Révélation du dernier Tavernier (La Princesse de Montpensier), Raphaël Personnaz, en duc d’Anjou apparaît à l’écran comme une évidence. Derrière ses vingt-huit printemps et son physique de jeune premier, il y a pourtant déjà dix ans de travail, au théâtre, à la télévision, au cinéma. A peine revenu d’un tournage mémorable au Tadjikistan, Raphaël Personnaz nous retrouve dans son QG du Quartier Latin, l’œil vif, prêt au jeu des questions-réponses…
Alors, alors, commençons par le début. Enfant de la balle ou pas du tout ?
“ Pas du tout ! J’ai été dans un cours de théâtre quand j’avais douze ans, mais au départ j’y ai été parce qu’il y avait une fille dans ce cours qui me plaisait bien. J’y suis allé un mercredi, c’était pas loin d’ici, sur une péniche, et je suis revenu la semaine suivante. La prof m’avait demandé de préparer un texte. La fille n’était plus là. Mais par contre, sur scène, je me suis senti tout de suite bien. ”

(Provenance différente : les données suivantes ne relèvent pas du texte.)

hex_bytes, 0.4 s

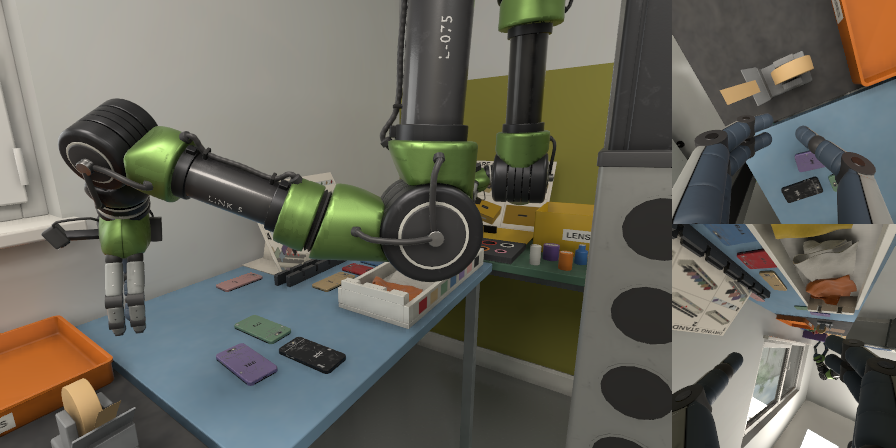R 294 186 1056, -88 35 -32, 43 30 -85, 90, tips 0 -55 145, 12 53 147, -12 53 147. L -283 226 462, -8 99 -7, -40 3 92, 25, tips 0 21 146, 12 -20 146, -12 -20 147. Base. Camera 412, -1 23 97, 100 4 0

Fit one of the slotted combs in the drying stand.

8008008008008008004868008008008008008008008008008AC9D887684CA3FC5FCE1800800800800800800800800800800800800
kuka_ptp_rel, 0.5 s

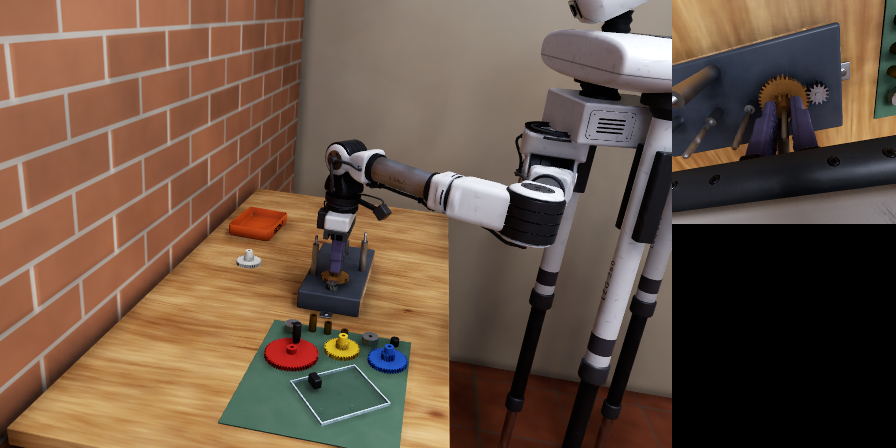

Justement de votre formation, qu’en avez-vous retiré et qui vous sert encore aujourd’hui ?
“ Ce qui est très bizarre c’est que j’ai eu des professeurs extrêmement différents, donc des influences très variées mais complémentaires aussi. Par exemple, j’ai appris à travailler les personnages d’une manière plus physique, selon la méthode de Michael Tcheckhov, où l’on ressent plus les choses par une attitude corporelle qu’on va adopter, et qui transforme la psychologie du personnage. Mais après, j’ai eu d’autres profs plus attachés sur le texte, sur sa richesse. C’est un peu sur la nuance des deux que j’essaie de jouer. ”
Quelles sont vos rencontres-clés au théâtre ?
“ Je vais en retenir deux pour le moment. D’abord Hélène Vincent, avec qui j’ai travaillé il y a quatre ans. Une immense comédienne de cinéma et de théâtre qui m’a vraiment retourné. Il y avait deux auditions pour la pièce Van Gogh à Londres au théâtre de l’Atelier, et à la première audition, j’ai voulu faire le malin. J’avais choisi un texte de philosophie de Sénèque qui n’était pas franchement théâtral. Et elle m’a cassé, c’était terrible. On a cependant travaillé sur cette audition, et en revenant, je me suis dit: « jamais de la vie, je ne la reverrai! ». Elle me rappelle un mois après, et là je devais passer un texte de la pièce. J’avais compris cette idée d’engagement total pour le personnage grâce à cette, femme entière, qui ne laisse rien passer (là encore c’est toujours pour le bien et jamais castrateur!). Autre rencontre importante, Ladislas Chollat, avec qui j’ai joué Médée d’Anouilh, qui est un metteur en scène qui sait très tôt ce qu’il veut sur le plateau. Donc au départ, on a l’impression de ne pas avoir de propositions à amener, et en fait, dans ce qu’on pourrait appeler un carcan (qui n’en n’est pas un!), on peut trouver « sa liberté ». ”
Au cinéma, votre interprétation du Duc d’Anjou dans le dernier Tavernier est saisissante: on arrive presque à ressentir à l’écran, la jubilation de l’acteur derrière le personnage! Comment l’avez-vous abordé ?
“C’est vrai que je l’adore ce personnage. A un point, même!… En fait, je suis arrivé sur ce tournage très tard. Trois semaines avant le tournage, j’ai une lecture avec Tavernier, suite au désistement de Louis Garrel. Et une heure après il me rappelle en me disant que le rôle du duc d’Anjou est pour moi. Le plus beau jour de ma vie ! Au moins, c’était clair et net! (rires). Je me le suis représenté comme un serpent, qui est là, sympathique mais qui peut mordre à tout instant. Et ça peut être extrêmement violent. Et les autres le savent. Avec un texte à l’appui qui me permettait de passer d’un état à un autre, en une fraction de seconde. Un texte d’une richesse vraiment incroyable.”